É sempre o mesmo esquema. Lobo Antunes é cético, cínico, irônico, barroco e desconstrutor de mitos. Saramago crê. Dá lições de moral.
Aposta no futuro, até no futuro do passado, conservando sua carteirinha de comunista nem que seja para fazer gênero. Mesmo assim, fui ver 'Ensaio sobre a Cegueira', dirigido pelo mauricinho Fernando Meirelles. Eu implico com Meirelles e com Walter Salles.
Cada vez que os dois fazem algo, há um batalhão de bajuladores para dizer logo que finalmente o mundo tem uma nova obra-prima. É sempre menos do que dizem esses lobistas de plantão, entre os quais se destacam Contardo Calligaris e Jurandir Freire.
O filme é legal. Bem menos chato que o livro. O bom de certos filmes é que dispensam muita gente de ler alguns livros rebarbativos. A idéia de Saramago foi genial. A execução bem menos. É a história da covardia humana. Qualquer pessoa razoavelmente lúcida sabe que a humanidade não é confiável.
Uma maneira, por exemplo, de falar do Holocausto. Mas não dos homens-bomba de hoje, que morrem por suas causas, muitas vezes absurdas ou patéticas, mas não aceitam a humilhação passiva.
Jean Baudrillard dizia que era essa a superioridade dos terroristas em relação à ideologia ocidental da morte zero, do risco zero, da incapacidade de morrer por uma idéia.
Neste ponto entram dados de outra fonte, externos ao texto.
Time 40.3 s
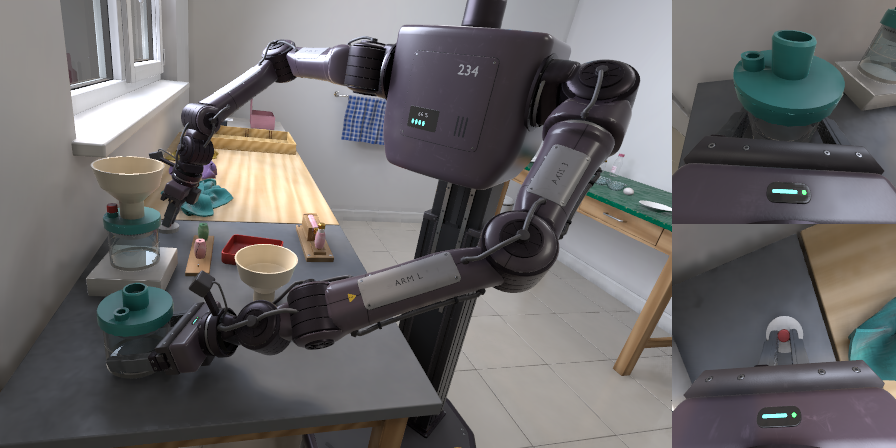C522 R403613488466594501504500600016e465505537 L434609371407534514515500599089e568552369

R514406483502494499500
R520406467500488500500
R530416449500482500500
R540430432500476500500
O problema do filme e do livro é que, como quase sempre acontece com Saramago, ele pesa a mão na parábola.
A mensagem é redundante: a humanidade não enxerga o essencial, não vê um palmo à frente do nariz, não percebe que se extravia em mesquinharias deixando o relevante – o amor, a generosidade, a cooperação, os bons sentimentos, a solidariedade, a mão estendida – de lado. Como duvidar disso?
Mas é explícito demais. O fato de só uma pessoa continuar enxergando entre todos os atingidos pela súbita cegueira parece indicar algo ainda mais óbvio: a necessidade de um líder de visão ou de uma vanguarda iluminada.
Pode-se, contudo, sair do cinema com a mensagem inversa: não tem jeito, o homem é mau por natureza e, em qualquer situação, seguirá os seus instintos mais baixos. Ou, ainda, com uma leitura menos extremista: há sempre bons e maus, parasitas e parasitados, cretinos e nem tão cretinos assim. Depende.
Saramago remete à velha lição de Hobbes: o homem é o lobo do homem. Ainda é nobre demais. Filosófico demais. O homem é o cão. Místico demais. O homem é o cachorro do homem.
Mais atual. Em todo caso, não precisa ser muito esperto para ter essa sacada. 'Ensaio sobre a Cegueira' mostra que não há nada de novo no front.
Cinismo, maldade, ambição desmesurada, covardia e falta de caráter continuam a travar um combate diário com os seus opostos e, com freqüência, levam vantagem.
Criativo, o Brasil antecipou o livro inteiro de José Saramago numa frase publicitária que marcou época, a chamada Lei de Gérson: 'Eu gosto de levar vantagem em tudo, certo?'.
Errado. Mas vá convencer os defensores de que só a competição melhora o mundo dessa verdadezinha tão sem graça. O sujeito sai do cinema com uma certeza: pior cego é o que vê demais.